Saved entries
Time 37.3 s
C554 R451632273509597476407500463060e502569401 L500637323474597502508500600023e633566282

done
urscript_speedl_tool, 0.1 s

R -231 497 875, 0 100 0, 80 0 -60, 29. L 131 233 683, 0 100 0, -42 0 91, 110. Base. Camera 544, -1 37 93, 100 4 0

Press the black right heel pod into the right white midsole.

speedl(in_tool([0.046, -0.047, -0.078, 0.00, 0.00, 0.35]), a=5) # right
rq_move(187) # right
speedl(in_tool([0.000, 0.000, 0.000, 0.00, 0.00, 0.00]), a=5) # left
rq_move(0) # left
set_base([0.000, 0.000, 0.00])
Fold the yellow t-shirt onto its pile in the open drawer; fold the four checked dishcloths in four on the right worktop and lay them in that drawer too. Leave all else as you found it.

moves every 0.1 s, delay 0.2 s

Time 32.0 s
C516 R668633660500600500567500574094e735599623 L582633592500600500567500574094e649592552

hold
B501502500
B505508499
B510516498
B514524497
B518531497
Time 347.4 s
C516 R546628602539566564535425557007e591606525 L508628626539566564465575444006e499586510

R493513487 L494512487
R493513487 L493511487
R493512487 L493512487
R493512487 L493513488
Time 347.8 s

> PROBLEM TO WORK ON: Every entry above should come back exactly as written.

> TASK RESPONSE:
Time 37.3 s
C554 R451632273509597476407500463060e502569401 L500637323474597502508500600023e633566282

done
urscript_speedl_tool, 0.1 s

R -231 497 875, 0 100 0, 80 0 -60, 29. L 131 233 683, 0 100 0, -42 0 91, 110. Base. Camera 544, -1 37 93, 100 4 0

Press the black right heel pod into the right white midsole.

speedl(in_tool([0.046, -0.047, -0.078, 0.00, 0.00, 0.35]), a=5) # right
rq_move(187) # right
speedl(in_tool([0.000, 0.000, 0.000, 0.00, 0.00, 0.00]), a=5) # left
rq_move(0) # left
set_base([0.000, 0.000, 0.00])
Fold the yellow t-shirt onto its pile in the open drawer; fold the four checked dishcloths in four on the right worktop and lay them in that drawer too. Leave all else as you found it.

moves every 0.1 s, delay 0.2 s

Time 32.0 s
C516 R668633660500600500567500574094e735599623 L582633592500600500567500574094e649592552

hold
B501502500
B505508499
B510516498
B514524497
B518531497
Time 347.4 s
C516 R546628602539566564535425557007e591606525 L508628626539566564465575444006e499586510

R493513487 L494512487
R493513487 L493511487
R493512487 L493512487
R493512487 L493513488
Time 347.8 s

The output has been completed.